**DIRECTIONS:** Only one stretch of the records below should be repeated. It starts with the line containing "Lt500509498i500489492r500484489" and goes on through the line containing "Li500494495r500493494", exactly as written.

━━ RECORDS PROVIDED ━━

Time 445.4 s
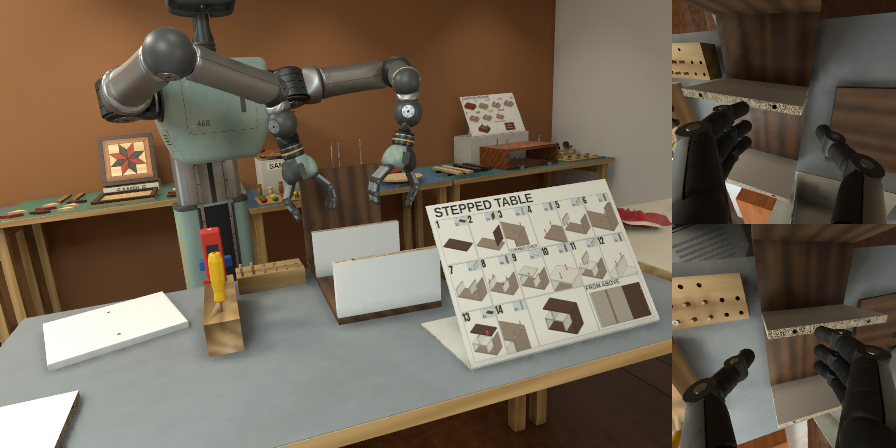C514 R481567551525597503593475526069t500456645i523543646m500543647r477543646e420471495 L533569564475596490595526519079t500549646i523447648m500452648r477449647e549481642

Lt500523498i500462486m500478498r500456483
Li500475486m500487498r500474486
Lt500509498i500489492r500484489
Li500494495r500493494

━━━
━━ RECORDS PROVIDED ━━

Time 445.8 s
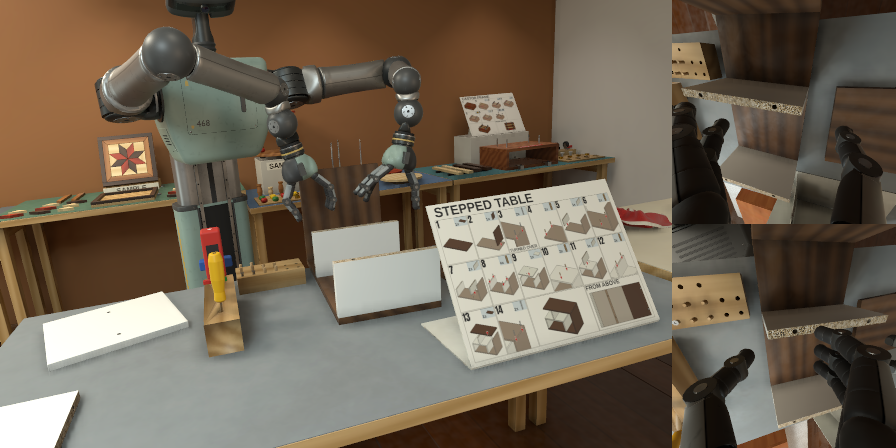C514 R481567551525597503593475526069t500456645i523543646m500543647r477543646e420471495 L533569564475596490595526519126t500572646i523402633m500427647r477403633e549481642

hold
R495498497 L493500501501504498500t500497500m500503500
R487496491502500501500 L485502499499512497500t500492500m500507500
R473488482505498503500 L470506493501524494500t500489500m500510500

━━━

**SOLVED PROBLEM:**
Lt500509498i500489492r500484489
Li500494495r500493494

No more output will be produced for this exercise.